Although claimant offered conflicting testimony that he was not informed of the termination of his assignment until after he reported his injury to the employer and contends that his testimony provides a sufficient basis from which it could be inferred that the employer acted in a retaliatory manner, the Board was entitled to credit the testimony of the vice-president and the engineering supervisor that claimant's injury and concomitant filing of a workers' compensation claim was not involved or related to the termination of his assignment, "and it is not our role to weigh any conflicting proof or to substitute our judgment for the decision made by the Board" (Matter of Romero v DHL Holdings [USA] Inc., 169 AD3d 1124, 1126 [2019] [internal quotation marks and citation omitted]; see Matter of Peterec-Tolino v Five Star Elec. Corp., 178 AD3d at 1217). In view of the foregoing, and deferring to the Board's credibility determinations, we find that substantial evidence supports the Board's decision that claimant did not demonstrate a nexus between the filing of his workers' compensation claim and the termination of his employment (see Matter of Burke v New York City Tr. Auth., 189 AD3d at 1991; Matter of Markey v Autosaver Ford, 181 AD3d at 1128). Accordingly, the amended decision will not be disturbed. Claimant's remaining contentions, to the extent not specifically addressed, have been reviewed and found to be unpersuasive.
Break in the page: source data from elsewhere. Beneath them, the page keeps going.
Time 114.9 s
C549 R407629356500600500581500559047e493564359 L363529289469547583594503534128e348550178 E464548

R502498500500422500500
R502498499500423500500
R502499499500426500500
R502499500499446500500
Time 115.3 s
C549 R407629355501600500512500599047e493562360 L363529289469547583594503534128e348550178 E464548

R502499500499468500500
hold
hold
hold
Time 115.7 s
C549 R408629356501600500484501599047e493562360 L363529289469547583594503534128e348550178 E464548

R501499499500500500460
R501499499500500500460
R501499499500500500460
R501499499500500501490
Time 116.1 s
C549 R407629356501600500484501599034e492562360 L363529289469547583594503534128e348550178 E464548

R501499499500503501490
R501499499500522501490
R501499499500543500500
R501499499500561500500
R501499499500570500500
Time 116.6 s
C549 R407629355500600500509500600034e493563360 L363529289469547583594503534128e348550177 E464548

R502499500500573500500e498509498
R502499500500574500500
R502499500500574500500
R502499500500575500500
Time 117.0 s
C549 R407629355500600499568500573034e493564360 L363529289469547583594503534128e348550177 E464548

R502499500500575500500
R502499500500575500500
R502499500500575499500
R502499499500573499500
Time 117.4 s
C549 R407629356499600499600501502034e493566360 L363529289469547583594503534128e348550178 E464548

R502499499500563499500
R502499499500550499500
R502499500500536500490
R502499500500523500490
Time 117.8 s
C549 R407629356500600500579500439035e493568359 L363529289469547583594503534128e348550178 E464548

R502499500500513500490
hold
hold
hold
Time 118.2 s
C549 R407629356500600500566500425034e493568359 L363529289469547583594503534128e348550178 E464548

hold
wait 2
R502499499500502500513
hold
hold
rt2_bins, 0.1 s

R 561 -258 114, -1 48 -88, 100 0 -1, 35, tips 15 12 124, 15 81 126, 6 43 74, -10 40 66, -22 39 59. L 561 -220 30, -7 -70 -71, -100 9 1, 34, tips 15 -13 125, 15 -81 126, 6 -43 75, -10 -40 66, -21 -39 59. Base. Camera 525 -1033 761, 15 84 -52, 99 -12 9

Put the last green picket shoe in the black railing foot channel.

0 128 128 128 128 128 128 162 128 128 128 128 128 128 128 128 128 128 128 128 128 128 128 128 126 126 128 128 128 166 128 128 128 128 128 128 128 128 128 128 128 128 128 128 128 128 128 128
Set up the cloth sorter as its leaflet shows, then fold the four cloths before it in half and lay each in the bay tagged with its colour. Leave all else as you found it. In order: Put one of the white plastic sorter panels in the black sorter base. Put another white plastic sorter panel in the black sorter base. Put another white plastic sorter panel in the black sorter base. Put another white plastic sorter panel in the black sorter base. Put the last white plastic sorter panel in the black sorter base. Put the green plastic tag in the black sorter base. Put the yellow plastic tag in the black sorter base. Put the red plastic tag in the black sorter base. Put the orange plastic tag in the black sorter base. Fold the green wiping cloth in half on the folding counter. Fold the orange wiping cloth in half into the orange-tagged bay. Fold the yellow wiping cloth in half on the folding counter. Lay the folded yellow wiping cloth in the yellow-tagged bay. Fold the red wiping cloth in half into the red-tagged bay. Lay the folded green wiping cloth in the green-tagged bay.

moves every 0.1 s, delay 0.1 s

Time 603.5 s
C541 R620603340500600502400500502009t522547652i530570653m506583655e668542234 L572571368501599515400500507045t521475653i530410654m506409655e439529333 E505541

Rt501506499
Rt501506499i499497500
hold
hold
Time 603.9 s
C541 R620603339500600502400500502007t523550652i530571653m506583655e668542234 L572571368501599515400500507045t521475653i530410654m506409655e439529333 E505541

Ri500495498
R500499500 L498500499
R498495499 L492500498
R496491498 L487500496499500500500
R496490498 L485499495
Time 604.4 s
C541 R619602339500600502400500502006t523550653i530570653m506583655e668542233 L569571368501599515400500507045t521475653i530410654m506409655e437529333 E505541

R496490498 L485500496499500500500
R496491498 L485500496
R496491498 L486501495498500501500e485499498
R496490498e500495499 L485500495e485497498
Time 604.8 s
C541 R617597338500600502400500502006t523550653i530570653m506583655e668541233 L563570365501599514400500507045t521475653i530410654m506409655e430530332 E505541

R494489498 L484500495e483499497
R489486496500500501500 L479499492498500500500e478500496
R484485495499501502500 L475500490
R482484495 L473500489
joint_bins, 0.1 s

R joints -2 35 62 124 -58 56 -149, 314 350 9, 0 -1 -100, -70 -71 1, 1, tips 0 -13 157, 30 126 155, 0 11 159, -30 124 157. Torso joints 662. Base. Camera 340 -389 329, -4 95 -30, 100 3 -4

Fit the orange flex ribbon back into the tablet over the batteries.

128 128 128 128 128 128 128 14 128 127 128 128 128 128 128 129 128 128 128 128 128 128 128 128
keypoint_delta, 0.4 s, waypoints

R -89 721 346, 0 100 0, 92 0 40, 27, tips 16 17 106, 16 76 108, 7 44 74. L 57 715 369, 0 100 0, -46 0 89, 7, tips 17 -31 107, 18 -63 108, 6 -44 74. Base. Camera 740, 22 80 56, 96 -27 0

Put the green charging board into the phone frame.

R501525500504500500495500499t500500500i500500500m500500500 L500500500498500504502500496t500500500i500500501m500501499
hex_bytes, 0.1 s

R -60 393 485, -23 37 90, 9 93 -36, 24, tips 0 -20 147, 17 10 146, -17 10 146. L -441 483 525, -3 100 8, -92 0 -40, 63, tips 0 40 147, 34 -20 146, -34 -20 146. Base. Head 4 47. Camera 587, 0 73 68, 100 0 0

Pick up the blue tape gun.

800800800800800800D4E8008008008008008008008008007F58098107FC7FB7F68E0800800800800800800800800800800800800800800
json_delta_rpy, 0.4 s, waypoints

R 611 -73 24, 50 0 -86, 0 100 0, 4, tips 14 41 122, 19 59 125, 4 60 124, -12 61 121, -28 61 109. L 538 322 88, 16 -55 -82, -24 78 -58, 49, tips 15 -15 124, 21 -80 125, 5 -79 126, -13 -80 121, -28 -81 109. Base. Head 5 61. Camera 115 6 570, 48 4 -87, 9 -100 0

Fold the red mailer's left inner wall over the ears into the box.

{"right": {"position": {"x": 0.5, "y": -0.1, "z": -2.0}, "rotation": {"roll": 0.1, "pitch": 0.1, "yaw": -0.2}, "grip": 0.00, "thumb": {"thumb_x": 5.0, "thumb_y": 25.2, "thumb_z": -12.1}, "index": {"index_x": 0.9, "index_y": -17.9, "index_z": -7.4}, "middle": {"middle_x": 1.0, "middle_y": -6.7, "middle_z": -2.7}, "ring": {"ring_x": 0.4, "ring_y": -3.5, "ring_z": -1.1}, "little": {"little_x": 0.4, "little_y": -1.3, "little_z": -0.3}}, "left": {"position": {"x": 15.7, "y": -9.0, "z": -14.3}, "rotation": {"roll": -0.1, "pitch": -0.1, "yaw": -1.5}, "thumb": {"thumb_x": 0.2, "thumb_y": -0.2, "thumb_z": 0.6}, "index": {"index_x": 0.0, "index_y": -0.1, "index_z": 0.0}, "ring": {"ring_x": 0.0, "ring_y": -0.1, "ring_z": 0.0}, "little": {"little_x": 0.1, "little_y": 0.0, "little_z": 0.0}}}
Lynch, Aarons, Reynolds Fitzgerald [*3]and Ceresia, JJ., concur.
ORDERED that the appeal from the decision is dismissed, as moot, without costs.
ORDERED that the amended decision is affirmed, without costs.
Footnote 1: The underlying workers' compensation claim was ultimately established for an occupational disease to the right ring finger with a date of disablement of January 5, 2016.
Footnote 2: As the Board's amended decision superseded the September 2018 decision, the appeal from the earlier decision is moot and must be dismissed (see Matter of Rosa v June Elec. Corp., 140 AD3d 1353, 1355 n 2 [2016], lv denied 28 NY3d 910 [2016]; Matter of Bland v Gellman, Brydges & Schoff, 127 AD3d 1436, 1437 [2015], lv dismissed 26 NY3d 948 [2015]).